A comprehensive RNAi-based screen for the DExD/H-box RNA helices involved in C. elegans microRNA function
Yude Chu, Shih-Peng Chan
Graduate Institute of Microbiology, College of Medicine, National Taiwan University, Taiwan
In eukaryotes, RNA helicases generally belong to the superfamily 2 (SF2) in helicase classification, especially the DExD/H-box helicase family.
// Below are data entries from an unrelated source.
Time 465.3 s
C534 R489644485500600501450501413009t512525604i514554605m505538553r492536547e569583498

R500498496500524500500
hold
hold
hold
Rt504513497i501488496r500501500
The DExD/H-box proteins have been shown in association with almost all processes of RNA metabolism, including transcription, pre-mRNA splicing, rRNA processing, translation regulation and RNA degradation. However, little is known about their roles in microRNA function. To better understand the involvement of the DExD/H-box proteins with miRNAs, we employed RNAi to reduce the expression of 48 reported DEAD-box RNA helicases in C. elegans and examined the impacts on the function of the let-7 miRNA. In C. elegans, the let-7 miRNA controls the timing of cell cycle exit and terminal differentiation. The temperature-sensitive allele let-7(n2853) causes heterochronic phenotypes, reiterated lateral seam cell division and lethal vulval bursting at the larva-to-adult switch. Reverse genetics screen for suppression of let-7(n2853) phenotypes has been broadly used to detect let-7-interacting factors. In addition, a weak allele let-7(mg279), without severe vulval bursting phenotype, could be used as a sensitized background in which to screen for synthetic lethality and also search for effectors in the let-7 miRNA pathway. Here, we report a comprehensive reverse genetics screen for the DExD/H-box proteins that may be involved in the let-7 miRNA pathway. We found reduced expression of several RNA helicases functioning in ribosomal RNA processing and pre-mRNA splicing altered let-7 mutant phenotypes and/or the expression of let-7, suggesting they may also play roles in the miRNA pathway.